FTC Judge vs Judge Advisor

I’ve been judging FTC (FIRST Tech Challenge) competitions for many years. It’s a lot of fun. The kids tell you about their robot and outreach and learnings and more. You also negotiate with other judges to determine the award winners. And the day ends with some super excited kids finding out the result. It’s a great day.

There’s also a judge advisor role. The description includes

The Judge Advisor coordinates the judging process, which includes facilitating group deliberation sessions, ensuring the award decisions are made, and the awards script is written. Sometimes the Judge Advisor trains judges and can help in scheduling the judging interviews. The Judges, Judge Advisor Assistant, and Judge Match Observers look to the Judge Advisor for training materials, schedules, and other general questions throughout the
event.

I was asked a few years ago about being Judge Advisor and passed. I like judging a lot. The judge advisor doesn’t get to interview the teams or make any decisions/negotiate. They are a manager and facilitator.

I got to the event on Saturday and was greeted with the event coordinators telling me their judge advisor couldn’t come unexpectedly and could I do it. I said yes. While it isn’t my first choice of role, I am qualified to. I was also the most experienced judge in the room (by a good amount.) I also appreciate that they asked/told me in the form of a question. If they had asked me two weeks ago, I’d have said no because there was still time to find someone more excited about the role. Day of, choices are limited!

What’s interesting about the combination of managing and facilitating is that I very much like facilitating and very much dislike managing. I was able to train folks, form groups, enforce standards and keep things on track.

I definitely relied on crowd sourcing. I wrote constraints on the board and explained what I was trying to accomplish for groups. Having a dozen people “check your work” real time is great quality control!

Overall, it was fine. We accomplished what we needed to and the judges/event staff were happy with how things went. But I still greatly prefer judging and will continue signing up as a judge for future events!

The circle of FRC and the importance of outreach

Yesterday, Stuyvesant Robotics did a demo at the Winter Garden in Lower Manhattan from 4-7pm. This was very special to me because I found out that FIRST robotics existed at a demo from the same team and the same location. It was many years ago, in fact some of the students doing the demo weren’t even born yet!

Me standing in front of a robot at the winter garden

I’m not exactly sure when the last demo there was but I think it was 2006 or 2007. I remember attending one competition as a spectator and another as a volunteer before volunteering as a mentor starting the 2009-2010 season. Either way, that’s a long time ago.

It’s a lot of fun at an outreach event because you get to share with others what makes this cool. And you get to see excited little kids learn about the robot. The pictures also shows driving a smaller FTC (FIRST Tech Challenge) robot and rolling the ball to the big FRC (FIRST Robotics Competition) robot to acquire it.

You never know who you will reach at an outreach event. They got me all these years ago. Coming full circle and seeing the event in the same place as a team member was great. Hopefully it won’t be well over another decade before the next demo in this location!

Teenagers showing two young children a robot
Young child driving a robot
young child rolling a ball to a robot

the value of a “talking stick”

Last weekend was the FRC (FIRST Robotics Challenge) kickoff where they announce the game for the season. Our team uses the time after kickoff on Saturday to discuss the rules and strategies in small groups followed up by one large group. (we have a lot of people; this is a very large group). And we use the day after kickoff to brainstorm in a large group all day to come up with a priority list and things to prototype. In past years, we’ve done this an atrium. Some years sitting on the floor and some dragging high school chairs/desks out.
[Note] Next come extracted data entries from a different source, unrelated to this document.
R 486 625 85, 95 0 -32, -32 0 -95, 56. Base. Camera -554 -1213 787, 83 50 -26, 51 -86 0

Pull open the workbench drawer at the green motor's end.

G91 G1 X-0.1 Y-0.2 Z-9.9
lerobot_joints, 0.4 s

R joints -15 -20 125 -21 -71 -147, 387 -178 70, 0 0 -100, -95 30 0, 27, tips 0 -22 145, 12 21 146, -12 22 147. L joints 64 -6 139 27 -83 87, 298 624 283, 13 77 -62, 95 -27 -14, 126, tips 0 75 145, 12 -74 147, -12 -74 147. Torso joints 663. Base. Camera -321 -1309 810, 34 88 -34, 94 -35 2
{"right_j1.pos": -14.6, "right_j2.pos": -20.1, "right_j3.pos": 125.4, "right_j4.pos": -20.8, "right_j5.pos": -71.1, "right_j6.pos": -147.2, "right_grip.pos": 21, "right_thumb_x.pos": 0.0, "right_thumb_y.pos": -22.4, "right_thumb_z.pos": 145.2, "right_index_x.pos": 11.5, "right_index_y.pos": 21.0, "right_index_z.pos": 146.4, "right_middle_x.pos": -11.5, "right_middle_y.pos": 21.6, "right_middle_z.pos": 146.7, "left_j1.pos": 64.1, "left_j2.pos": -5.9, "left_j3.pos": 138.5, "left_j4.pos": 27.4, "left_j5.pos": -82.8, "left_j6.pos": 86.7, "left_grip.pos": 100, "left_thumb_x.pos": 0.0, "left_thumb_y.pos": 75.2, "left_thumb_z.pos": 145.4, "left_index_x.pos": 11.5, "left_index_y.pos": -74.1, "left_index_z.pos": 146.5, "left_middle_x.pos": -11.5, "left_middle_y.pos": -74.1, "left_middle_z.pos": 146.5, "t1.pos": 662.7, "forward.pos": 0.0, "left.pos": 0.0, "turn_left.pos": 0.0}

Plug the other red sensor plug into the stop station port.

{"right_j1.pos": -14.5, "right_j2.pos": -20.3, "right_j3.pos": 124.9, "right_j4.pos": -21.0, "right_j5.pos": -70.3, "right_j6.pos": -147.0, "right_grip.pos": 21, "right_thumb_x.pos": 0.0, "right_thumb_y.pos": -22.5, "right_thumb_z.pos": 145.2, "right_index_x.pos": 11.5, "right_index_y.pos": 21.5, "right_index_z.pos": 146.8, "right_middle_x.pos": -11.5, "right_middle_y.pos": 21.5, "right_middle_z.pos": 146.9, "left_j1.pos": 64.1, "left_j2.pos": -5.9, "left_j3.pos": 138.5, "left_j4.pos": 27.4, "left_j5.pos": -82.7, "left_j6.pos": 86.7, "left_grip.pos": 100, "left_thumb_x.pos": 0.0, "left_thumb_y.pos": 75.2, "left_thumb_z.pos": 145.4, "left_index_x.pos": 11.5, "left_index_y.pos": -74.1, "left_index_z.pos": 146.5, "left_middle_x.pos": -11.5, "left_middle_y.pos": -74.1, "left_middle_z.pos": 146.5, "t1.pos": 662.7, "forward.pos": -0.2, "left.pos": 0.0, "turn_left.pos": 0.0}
And every year without fail, we have the problem of “sidebar” discussions. This has two impacts. One is that it becomes hard to hear the “main” thread of conversation. The other is that the conversation tends to split off and people don’t hear what others are saying so we can’t move forward as a group.

We try to enforce having to raise your hand and get called on before speaking. But people get excited and… well, lots of people talking.

This year, we used the cafeteria instead of the atrium. Saturday went as expected. When we got to the large group, there were numerous sidebars and it was hard to hear. It’s a long day and some of the kids were getting restless. Which meant more sidebars. Sunday started worse. We used a different part of the cafeteria and the vent was interfering. Forget sidebars, it was hard to hear the person speaking to the group from the other side of the group even when it was the teacher (who projects well) and nobody else was speaking.

We solved this problem by using two microphones.Then we could hear! The mic had a second advantage. Everyone had to raise their hand or we couldn’t hear them. Which meant we didn’t have a big problem with sidebars. There might have been some, but you couldn’t hear them so no problem there.

The mic was like a talking stick. You needed it to speak and it went great. One of the mentors started talking while holding the mic but not into it. (I couldn’t hear him.) I commented “you need to speak into the mic; it’s not a talking stick.”

I was wrong. It was a mic AND a talking stick.